Дом на Йоденбрестрат у моста Святого Антония он присмотрел для них с Саскией восемь лет назад. Прекрасный вид на порт, до Амстела рукой подать, летом можно прогуливаться вдоль реки. Дом хороший – три этажа, мансарда, полуподвальное помещение. Очень дорогой. Но он выплатит.
Рембрандт пересёк мост, с которого открывался отличный вид на Чокнутого Якоба, миновал шлюзовые ворота с кольцевым перекрестком Мейстер-Виссерплейн, повернул на Йоденбрестрат и вышел к дому.
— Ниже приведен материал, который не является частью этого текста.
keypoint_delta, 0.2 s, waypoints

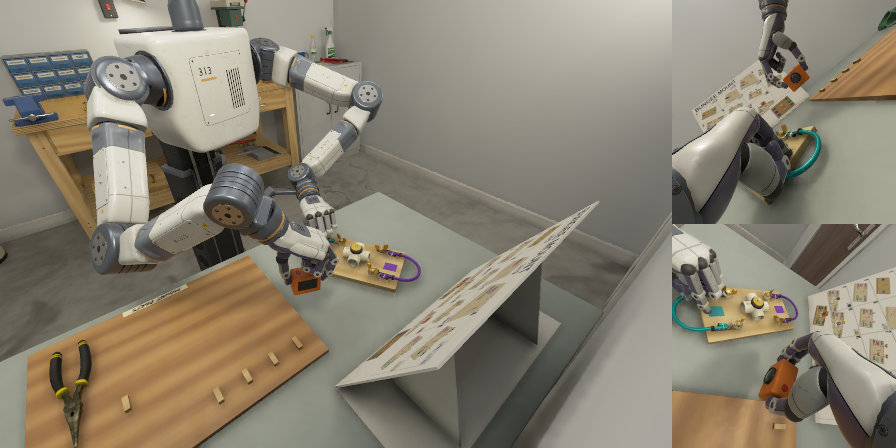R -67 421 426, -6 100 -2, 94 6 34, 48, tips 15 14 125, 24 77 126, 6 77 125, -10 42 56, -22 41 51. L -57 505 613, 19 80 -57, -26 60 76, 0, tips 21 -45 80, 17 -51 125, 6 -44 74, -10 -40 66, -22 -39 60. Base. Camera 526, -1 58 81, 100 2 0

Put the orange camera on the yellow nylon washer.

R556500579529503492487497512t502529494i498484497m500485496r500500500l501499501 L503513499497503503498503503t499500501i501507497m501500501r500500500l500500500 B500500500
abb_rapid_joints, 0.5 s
Восемь лет назад он перевёз сюда Саскию…
Сегодня дом смотрелся невесело. Впрочем, в ноябре у любого амстердамского дома вид мрачноватый. А это был один из самых унылых осенних вечеров.
Он поднялся по крутой лестнице, на ходу срывая с себя куртку и шарф. Долго расхаживал по мастерской. Какое-то время бесцельно сидел, глядя в пространство, пока не застыли спина и ноги. Дыхание вырывалось изо рта тающими облачками пара. Он поёжился.
Нет, это не просто озноб. Значит, она уже здесь. Явилась и сидит за спиной по ту сторону стола, глядя на него через зеркало, одновременно рядом и в отдалении, отстранённая и такая близкая.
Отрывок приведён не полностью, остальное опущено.